Applying Lemma 3 and (9) we also have

$$ U_{n} \biggl(T_{m} \biggl(\frac{3}{2} \biggr) \biggr) = \frac{ U_{m(n+1)-1} (\frac{3}{2} )}{U_{m-1} (\frac{3}{2} )}=\frac{F_{2m(n+1)}}{F_{2m}}. $$
(10)

Taking \(x=T_{m} (\frac{3}{2} )\) in Corollary 2, applying (8), (9), and (10) we have

$$\begin{aligned}& \sum_{a+b+c=n}U_{a} \biggl(T_{m} \biggl(\frac{3}{2} \biggr) \biggr)\cdot U_{b} \biggl(T_{m} \biggl(\frac{3}{2} \biggr) \biggr)\cdot U_{c} \biggl(T_{m} \biggl(\frac {3}{2} \biggr) \biggr) \\& \quad = \sum_{a+b+c=n}\frac{F_{2m(a+1)}}{F_{2m}}\cdot \frac{F_{2m(b+1)}}{F_{2m}}\cdot\frac{F_{2m(c+1)}}{F_{2m}} \\& \quad = \frac{3(n+3)L_{2m}}{(4-L_{2m}^{2})^{2}}\cdot\frac {F_{2m(n+2)}}{F_{2m}}-\frac {4(n+2)(n+4)-(n+1)(n+2)L^{2}_{2m}}{2(4-L_{2m}^{2})^{2}}\cdot \frac{F_{2m(n+3)}}{F_{2m}} \end{aligned}$$

or

$$\begin{aligned}& \sum_{a+b+c=n}F_{2m(a+1)}\cdot F_{2m(b+1)} \cdot F_{2m(c+1)} \\& \quad =\frac{6(n+3)F_{2m}F_{4m}}{50F^{4}_{m}}\cdot F_{2m(n+2)} -\frac{4(n+2)(n+4)F^{2}_{2m}-(n+1)(n+2)F^{2}_{4m}}{50F_{m}^{4}}\cdot F_{2m(n+3)}, \end{aligned}$$

where we have used the identities \(F_{m}\cdot L_{m}=F_{2m}\) and \(L^{2}_{2m}-4=5\cdot F^{2}_{m} \).

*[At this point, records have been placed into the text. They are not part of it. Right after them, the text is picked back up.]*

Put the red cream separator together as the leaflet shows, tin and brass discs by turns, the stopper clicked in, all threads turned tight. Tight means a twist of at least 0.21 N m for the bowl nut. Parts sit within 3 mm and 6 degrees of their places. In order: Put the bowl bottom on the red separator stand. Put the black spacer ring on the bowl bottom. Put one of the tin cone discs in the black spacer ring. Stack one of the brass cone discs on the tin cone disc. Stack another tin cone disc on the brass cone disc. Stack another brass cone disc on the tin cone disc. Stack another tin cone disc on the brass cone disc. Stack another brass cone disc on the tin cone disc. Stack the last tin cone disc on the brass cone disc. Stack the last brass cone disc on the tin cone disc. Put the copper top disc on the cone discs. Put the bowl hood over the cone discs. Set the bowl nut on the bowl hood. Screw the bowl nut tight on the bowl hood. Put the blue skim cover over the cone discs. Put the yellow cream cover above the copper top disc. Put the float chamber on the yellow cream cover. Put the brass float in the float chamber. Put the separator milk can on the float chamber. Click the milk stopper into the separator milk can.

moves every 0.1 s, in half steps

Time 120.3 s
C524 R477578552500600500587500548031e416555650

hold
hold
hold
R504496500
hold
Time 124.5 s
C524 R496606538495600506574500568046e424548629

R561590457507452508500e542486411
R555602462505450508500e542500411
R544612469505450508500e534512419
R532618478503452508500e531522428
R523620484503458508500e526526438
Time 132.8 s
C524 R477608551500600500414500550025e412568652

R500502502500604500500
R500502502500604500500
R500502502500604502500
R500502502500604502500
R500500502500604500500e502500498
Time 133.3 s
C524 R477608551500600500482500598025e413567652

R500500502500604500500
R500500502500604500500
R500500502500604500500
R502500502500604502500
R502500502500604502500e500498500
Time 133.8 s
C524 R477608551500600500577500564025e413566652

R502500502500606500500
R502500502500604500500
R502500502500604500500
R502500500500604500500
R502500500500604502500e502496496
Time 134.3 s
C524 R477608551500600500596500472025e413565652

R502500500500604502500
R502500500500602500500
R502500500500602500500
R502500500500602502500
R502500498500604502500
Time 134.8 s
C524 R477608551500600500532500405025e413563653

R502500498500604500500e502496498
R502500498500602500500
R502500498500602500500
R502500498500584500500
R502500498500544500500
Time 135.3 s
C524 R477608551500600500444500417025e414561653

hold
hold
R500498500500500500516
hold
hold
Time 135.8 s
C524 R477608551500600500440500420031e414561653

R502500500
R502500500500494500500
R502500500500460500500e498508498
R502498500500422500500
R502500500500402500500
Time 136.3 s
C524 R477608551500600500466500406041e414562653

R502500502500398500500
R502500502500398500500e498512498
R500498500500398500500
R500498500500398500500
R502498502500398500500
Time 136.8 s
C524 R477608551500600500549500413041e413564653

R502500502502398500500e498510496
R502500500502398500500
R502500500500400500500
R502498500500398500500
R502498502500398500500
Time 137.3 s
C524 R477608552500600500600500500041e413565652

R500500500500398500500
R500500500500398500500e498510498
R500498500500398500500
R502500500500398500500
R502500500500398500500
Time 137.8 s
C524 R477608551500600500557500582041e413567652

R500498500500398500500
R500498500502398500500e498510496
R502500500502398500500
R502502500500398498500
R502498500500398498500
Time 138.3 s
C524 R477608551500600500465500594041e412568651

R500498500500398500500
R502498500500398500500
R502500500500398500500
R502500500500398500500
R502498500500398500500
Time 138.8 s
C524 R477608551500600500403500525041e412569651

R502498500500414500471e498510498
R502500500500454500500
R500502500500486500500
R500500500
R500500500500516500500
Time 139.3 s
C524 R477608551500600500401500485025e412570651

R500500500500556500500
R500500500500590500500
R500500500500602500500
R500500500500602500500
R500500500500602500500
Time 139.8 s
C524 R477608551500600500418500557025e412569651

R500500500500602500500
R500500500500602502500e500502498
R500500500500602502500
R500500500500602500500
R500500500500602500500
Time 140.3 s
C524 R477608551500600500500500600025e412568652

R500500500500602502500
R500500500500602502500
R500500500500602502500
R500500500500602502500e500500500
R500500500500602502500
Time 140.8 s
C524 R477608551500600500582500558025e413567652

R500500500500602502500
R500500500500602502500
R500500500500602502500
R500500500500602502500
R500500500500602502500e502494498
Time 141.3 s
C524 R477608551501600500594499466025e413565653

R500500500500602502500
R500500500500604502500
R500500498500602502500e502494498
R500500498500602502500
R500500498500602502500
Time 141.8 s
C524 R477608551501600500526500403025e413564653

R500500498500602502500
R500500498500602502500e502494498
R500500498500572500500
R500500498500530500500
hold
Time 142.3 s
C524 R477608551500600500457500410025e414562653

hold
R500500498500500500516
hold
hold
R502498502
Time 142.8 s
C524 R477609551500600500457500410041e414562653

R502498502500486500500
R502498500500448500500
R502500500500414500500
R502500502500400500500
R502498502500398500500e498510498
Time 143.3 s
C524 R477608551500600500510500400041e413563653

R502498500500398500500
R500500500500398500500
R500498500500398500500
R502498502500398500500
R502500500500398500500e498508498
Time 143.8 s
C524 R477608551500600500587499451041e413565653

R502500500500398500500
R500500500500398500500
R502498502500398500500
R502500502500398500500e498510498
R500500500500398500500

Similarly, taking \(x=T_{m} (\frac{3}{2} )\) in Corollary 3, from (8), (9), and (10) we can also deduce the identity

$$\begin{aligned}& \sum_{a+b+c+d=n}F_{2m(a+1)}\cdot F_{2m(b+1)} \cdot F_{2m(c+1)}\cdot F_{2m(d+1)} \\& \quad = \frac{2(n+4)F^{3}_{2m} ((n^{2}+8n+27)L^{2}_{2m}-4(n^{2}+8n+12) )}{750F^{6}_{m}}\cdot F_{2m(n+3)} \\& \qquad {}-\frac{F_{4m}F^{2}_{2m}(n+3) ((n^{2}+3n+2)L^{2}_{2m}-4(n^{2}+3n-13) )}{750F_{m}^{6}}\cdot F_{2m(n+4)}. \end{aligned}$$

This proves Corollaries 6 and 7.

Corollary 8 follows from Corollary 7 with \(m=1\), \(L_{2}=3\), \(F_{1}=F_{2}=1\), \(F_{4}=3\).

This completes the proofs of our all results.